In this project, we focused on query relaxation for the XML model. Unlike the relational model where schema is simple and fixed, the schema in the XML data model is relatively complex and easily extensible. Thus, it is unrealistic to ask the user to understand the full schema and compose very complex queries. As such, the goal of our project is to develop a methodology to automatically relax the user’s query according to the user’s relaxation specifications when the original query yields null or insufficient answers.

To support XML query relaxation, we have developed a technique for automatically generating a relaxation index, X-TAH, which includes the following three steps: 1) for a given query structure pattern, derive XML fragments from XML documents that are both structurally and semantically similar to the query structure pattern; 2) cluster these XML fragments into groups; and 3) assign object name to each of the internal cluster node to describe the content of the sub-cluster represented by this node to facilitate the query relaxation process.

Our proposed RLXQuery language allows users to include query relaxation specifications. And we plan to implement the RLXQuery relaxation kernel, which is built on top of an XML query engine to support RLXQuery.

Area Background

Database Systems, Knowledge-based system, XML query answering and information retrieval

Area References

1. http://www.w3c.org/TR/xquery

2. Andrew Nierman and H. V. Jagadish. Evaluating Structural Similarity in XML Documents. Proceedings of the Fifth International Workshop on the Web and Databases, June 6-7, 2002, Madison, Wisconsin, USA.

3. Wesley W. Chu, Kuorong Chiang, Chih-Cheng Hsu, Henrick Yau.

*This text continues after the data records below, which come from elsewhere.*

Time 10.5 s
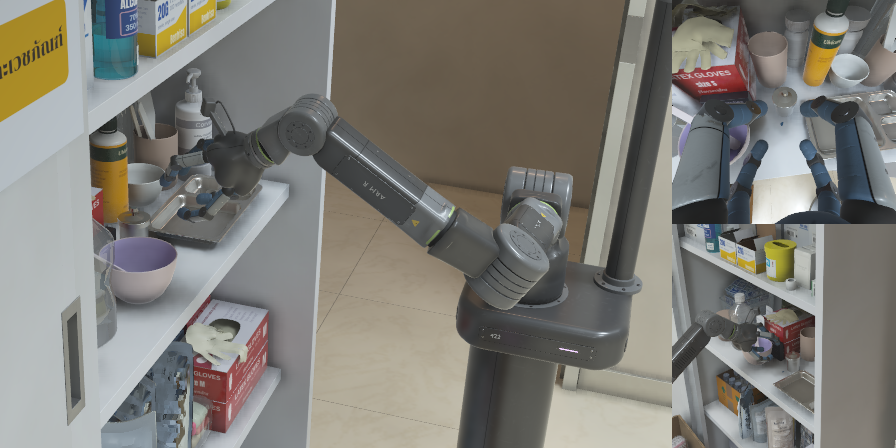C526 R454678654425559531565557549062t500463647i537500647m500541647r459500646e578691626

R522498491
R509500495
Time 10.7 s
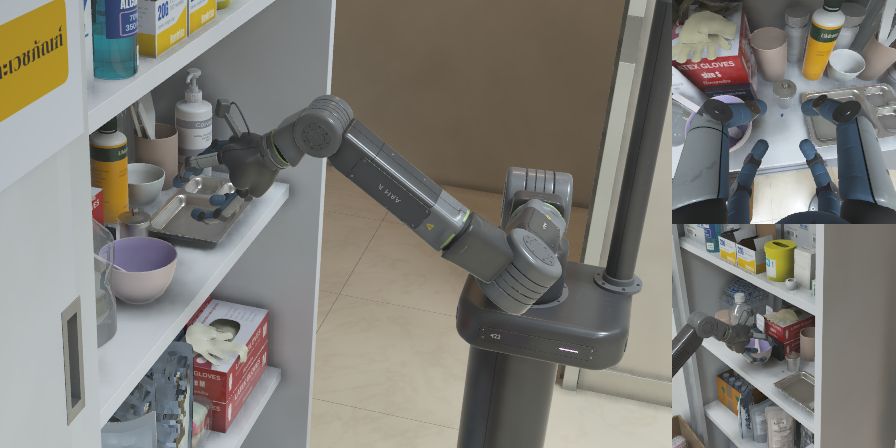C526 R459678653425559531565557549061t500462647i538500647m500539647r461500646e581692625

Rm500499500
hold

An Error-based Conceptual Clustering Method for Providing Approximate Query Answers Communications of ACM. 1996

Potential Related Projects

1) Similarity queries over the XML data Project in University of Bologna, Italy.

Project Websites
http://www.cobase.cs. ucla.edu

Description of the website

The website provides a background of CoBase (A Cooperative Database System for query relaxation in relational model), an introduction to the XML Query Relaxation Project, the motivation for XML query relaxation and the methodology we used for XML query relaxation.